Guerra in Ucraina
I prigionieri russi ci dicono che Putin pensava a una guerra-lampo
Il presidente russo ci prova, ma la censura totale non c’è. Gli attacchi cyber e la realtà parallela scoppiata
Kyiv – “Russi, fate tutto il possibile per fermare questa guerra. Né l’Ucraina né la Russia ne hanno bisogno, solo Putin ne ha bisogno”. Ogni parola che esce dalla bocca a un prigioniero di guerra va presa con cautela, soprattutto se parla in una conferenza stampa organizzata dall’esercito nemico che lo ha appena catturato e davanti ai giornalisti del paese che lui e i suoi commilitoni hanno invaso. Ma quello che raccontano i nove soldati russi, davanti alle telecamere e a una platea semi deserta ad eccezione di qualche militare ucraino, fa effetto. Per due ragioni: la prima è che alcune informazioni interessanti sono credibili, nonostante tutto. Il tenente Dmitry Kovalensky ha detto di essere stato avvisato che quello che andava a fare non era un’esercitazione, e che avrebbe dovuto invadere l’Ucraina con il suo carro armato, soltanto la sera prima che Putin cominciasse questa guerra. Ha detto che non gli era stato permesso di spiegarlo ai suoi sottoposti, loro lo hanno capito solo una volta varcato il confine. La stessa cosa la raccontano molti altri russi catturati che, secondo l’intelligence militare ucraina, sono 245 nei primi dodici giorni di guerra. Si tratta di un’informazione che non proviene solo dagli interrogatori e dalla conferenza stampa, era filtrata anche da alcuni report delle agenzie d’intelligence occidentali che avevano intercettato le comunicazioni dei russi.
È importante perché aiuta a capire come la logistica (dai semicingolati impantanati nel terreno che si sfalda alle scorte di carburante e di cibo che scarseggiano) sia solo una parte del problema: non è una guerra-lampo anche perché alcuni di quelli che la devono combattere non sapevano neppure dove stessero andando. L’impreparazione si riflette sulla psicologia dei soldati e questo ha delle conseguenze pratiche. Kovalensky stava marciando verso Sumy quando è stato colpito dai droni e dai missili anticarro. A questo punto fa una pausa e poi descrive con minuzia il momento in cui “la mia intera colonna è bruciata”. Il suo collega Dmitry Astakhov dice che i russi hanno torto su tutta la linea e che i superiori gli avevano raccontato di un’occupazione nazista dell’Ucraina che non esiste. Altri soldati hanno detto che non vogliono mai più mettere piede in Russia, che temono per le proprie famiglie e si augurano che i loro concittadini fermino questa follia.

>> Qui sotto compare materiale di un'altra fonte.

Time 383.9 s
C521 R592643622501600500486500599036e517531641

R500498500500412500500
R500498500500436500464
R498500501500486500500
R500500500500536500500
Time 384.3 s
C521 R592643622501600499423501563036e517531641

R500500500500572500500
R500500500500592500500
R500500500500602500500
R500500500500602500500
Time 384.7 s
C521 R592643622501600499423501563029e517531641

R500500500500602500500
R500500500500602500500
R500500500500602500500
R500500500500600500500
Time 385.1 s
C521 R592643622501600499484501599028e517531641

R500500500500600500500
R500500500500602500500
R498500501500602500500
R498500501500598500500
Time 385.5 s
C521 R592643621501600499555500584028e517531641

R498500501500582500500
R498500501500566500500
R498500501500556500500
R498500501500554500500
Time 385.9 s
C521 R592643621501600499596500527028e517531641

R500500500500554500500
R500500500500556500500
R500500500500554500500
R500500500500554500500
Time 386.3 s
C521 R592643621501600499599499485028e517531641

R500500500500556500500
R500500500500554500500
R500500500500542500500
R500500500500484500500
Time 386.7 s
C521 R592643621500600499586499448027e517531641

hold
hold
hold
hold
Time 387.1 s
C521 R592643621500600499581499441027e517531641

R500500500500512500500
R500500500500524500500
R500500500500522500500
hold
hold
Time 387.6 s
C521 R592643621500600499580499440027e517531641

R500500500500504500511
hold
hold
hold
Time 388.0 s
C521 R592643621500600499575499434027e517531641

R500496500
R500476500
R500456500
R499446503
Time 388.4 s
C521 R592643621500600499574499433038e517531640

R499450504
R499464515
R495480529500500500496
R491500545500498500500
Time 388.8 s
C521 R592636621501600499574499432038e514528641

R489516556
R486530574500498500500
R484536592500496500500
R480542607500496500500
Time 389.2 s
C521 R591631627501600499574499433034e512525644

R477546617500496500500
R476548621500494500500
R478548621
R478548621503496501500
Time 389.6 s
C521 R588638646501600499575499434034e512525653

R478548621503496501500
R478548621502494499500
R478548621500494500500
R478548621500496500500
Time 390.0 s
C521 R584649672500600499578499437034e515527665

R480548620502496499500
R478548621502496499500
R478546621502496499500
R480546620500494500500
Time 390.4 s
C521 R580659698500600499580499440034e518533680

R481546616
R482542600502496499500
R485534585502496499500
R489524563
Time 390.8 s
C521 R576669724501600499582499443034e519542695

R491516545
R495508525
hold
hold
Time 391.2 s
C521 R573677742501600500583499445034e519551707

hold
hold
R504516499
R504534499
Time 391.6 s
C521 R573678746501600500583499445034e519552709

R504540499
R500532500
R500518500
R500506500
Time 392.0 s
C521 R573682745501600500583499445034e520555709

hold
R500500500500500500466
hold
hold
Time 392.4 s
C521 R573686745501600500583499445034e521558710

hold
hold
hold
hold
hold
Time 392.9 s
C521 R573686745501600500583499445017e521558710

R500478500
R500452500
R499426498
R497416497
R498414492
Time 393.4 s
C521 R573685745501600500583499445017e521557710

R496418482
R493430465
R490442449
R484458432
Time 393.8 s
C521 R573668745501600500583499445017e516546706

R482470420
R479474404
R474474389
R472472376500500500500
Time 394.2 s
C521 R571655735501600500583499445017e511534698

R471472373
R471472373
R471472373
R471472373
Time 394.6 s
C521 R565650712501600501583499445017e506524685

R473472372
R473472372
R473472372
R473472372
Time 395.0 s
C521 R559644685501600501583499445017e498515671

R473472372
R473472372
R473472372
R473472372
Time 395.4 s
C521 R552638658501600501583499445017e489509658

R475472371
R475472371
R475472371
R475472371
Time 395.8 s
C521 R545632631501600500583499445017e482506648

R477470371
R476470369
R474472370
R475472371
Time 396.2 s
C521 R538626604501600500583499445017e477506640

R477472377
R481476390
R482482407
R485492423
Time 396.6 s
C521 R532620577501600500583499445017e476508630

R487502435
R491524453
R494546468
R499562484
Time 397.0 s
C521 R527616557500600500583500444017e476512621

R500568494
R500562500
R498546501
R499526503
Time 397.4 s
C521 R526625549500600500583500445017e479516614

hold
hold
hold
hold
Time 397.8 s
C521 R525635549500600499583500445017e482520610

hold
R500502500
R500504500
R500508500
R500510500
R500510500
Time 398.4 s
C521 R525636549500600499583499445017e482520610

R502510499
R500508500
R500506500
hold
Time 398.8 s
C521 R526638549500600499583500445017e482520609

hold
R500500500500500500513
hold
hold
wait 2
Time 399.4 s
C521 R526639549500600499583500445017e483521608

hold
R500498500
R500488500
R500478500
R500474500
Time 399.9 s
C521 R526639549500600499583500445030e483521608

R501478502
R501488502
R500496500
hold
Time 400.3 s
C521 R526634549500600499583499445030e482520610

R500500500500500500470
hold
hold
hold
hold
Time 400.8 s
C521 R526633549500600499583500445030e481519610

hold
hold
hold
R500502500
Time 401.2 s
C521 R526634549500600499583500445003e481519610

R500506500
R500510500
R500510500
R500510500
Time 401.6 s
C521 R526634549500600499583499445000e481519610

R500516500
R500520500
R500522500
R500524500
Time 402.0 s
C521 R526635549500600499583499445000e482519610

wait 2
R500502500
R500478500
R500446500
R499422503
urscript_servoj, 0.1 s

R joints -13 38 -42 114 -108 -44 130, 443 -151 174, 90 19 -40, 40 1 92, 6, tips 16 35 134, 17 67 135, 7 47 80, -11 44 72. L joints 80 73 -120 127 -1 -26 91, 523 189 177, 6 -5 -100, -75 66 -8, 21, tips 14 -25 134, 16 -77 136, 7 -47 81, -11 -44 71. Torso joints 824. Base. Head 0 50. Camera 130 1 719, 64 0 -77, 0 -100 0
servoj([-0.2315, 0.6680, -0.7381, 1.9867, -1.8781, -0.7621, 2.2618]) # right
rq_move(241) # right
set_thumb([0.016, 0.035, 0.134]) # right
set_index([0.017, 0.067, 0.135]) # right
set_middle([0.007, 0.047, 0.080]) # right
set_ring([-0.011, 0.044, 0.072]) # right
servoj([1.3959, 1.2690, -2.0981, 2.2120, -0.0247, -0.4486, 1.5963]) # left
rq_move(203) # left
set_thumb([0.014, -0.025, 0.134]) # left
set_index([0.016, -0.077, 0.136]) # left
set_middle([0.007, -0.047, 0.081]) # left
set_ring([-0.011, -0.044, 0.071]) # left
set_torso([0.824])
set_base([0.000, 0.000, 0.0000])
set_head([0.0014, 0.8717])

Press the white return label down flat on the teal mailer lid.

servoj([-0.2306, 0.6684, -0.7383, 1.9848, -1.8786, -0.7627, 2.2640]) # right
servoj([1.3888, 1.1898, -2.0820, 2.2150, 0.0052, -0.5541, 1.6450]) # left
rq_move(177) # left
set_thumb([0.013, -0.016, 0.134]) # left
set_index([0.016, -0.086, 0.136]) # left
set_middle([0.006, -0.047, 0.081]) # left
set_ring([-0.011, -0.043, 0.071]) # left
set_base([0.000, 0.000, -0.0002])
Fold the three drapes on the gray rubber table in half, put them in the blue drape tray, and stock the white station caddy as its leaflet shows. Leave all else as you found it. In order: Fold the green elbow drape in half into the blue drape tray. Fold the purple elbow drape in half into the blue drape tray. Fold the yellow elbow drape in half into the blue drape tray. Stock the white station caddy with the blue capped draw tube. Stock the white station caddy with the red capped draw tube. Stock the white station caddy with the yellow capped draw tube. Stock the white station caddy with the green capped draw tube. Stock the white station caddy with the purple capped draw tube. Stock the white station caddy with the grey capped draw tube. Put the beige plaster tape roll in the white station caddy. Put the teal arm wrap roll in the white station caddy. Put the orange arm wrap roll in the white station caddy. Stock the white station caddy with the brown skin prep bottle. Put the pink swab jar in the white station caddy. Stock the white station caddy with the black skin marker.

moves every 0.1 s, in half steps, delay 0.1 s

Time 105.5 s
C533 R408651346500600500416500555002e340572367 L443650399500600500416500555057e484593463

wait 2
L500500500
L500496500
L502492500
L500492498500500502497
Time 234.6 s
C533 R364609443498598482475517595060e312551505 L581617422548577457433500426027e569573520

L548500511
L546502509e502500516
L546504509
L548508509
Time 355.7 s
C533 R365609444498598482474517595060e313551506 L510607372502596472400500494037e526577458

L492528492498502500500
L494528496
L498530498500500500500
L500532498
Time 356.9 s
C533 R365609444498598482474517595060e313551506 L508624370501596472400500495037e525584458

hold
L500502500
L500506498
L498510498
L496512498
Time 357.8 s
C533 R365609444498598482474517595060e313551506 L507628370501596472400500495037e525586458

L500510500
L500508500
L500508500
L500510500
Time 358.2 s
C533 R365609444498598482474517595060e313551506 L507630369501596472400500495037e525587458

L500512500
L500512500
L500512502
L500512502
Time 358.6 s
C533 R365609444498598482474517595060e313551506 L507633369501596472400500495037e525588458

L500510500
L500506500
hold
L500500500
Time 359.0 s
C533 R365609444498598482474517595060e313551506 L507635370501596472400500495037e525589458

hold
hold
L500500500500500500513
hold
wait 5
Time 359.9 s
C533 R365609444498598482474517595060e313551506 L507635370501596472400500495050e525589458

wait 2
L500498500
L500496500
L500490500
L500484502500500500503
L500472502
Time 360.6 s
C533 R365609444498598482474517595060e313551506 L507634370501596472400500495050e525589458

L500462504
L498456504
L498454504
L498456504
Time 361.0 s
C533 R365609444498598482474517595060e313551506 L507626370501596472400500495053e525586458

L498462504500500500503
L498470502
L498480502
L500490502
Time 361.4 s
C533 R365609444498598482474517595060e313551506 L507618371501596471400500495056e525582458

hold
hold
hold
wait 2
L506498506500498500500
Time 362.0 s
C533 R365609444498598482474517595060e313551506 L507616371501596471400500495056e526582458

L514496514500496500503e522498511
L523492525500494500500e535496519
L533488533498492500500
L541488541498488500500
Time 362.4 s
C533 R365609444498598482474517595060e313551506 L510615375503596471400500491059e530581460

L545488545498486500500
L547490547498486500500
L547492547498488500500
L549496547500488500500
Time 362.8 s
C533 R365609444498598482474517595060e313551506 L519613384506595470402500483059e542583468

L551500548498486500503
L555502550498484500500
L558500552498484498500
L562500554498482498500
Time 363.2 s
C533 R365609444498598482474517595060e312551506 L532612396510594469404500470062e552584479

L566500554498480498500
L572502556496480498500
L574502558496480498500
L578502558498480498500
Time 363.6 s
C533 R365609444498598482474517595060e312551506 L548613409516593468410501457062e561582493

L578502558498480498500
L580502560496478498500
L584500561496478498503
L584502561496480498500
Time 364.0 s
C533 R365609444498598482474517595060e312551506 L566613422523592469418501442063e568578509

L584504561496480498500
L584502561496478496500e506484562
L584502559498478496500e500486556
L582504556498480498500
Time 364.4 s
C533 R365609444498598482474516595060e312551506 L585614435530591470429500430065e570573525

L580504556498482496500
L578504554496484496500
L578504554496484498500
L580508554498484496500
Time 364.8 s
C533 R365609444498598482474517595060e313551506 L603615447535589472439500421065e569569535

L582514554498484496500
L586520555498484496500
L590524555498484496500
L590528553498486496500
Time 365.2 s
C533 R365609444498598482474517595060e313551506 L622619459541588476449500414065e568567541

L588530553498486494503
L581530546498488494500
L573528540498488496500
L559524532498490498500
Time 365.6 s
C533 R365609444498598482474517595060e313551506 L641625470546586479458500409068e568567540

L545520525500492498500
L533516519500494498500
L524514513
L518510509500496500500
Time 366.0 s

È un racconto potente: la seconda funzione della conferenza stampa prescinde dalla credibilità delle singole informazioni (probabilmente in parte oneste e in parte estorte) e riguarda l’impatto che le parole dei prigionieri possono avere sul morale dei soldati nemici e anche sull’opinione pubblica russa. Nonostante tutti gli sforzi di Mosca, imporre una censura totale nel 2022 è impossibile, soprattutto se i migliori gruppi hacker indipendenti del pianeta sono concentrati sull’unico obiettivo di dare fastidio a Putin. Anonymous e altri collettivi cyber hanno attaccato i canali d’informazione russi e per qualche decina di minuti sono riusciti a imporre un palinsesto di notizie sulla guerra vietate dal Cremlino. I russi non sono completamente sigillati in una bolla di propaganda e isolati dal resto del mondo e un amministratore locale siberiano, Sergei Tsivilyov, è stato contestato mentre teneva un discorso ai poliziotti antisommossa della sua città. Loro avevano appena scoperto dove fossero finiti i loro compagni spediti in una missione di addestramento: erano morti o erano stati catturati in Ucraina.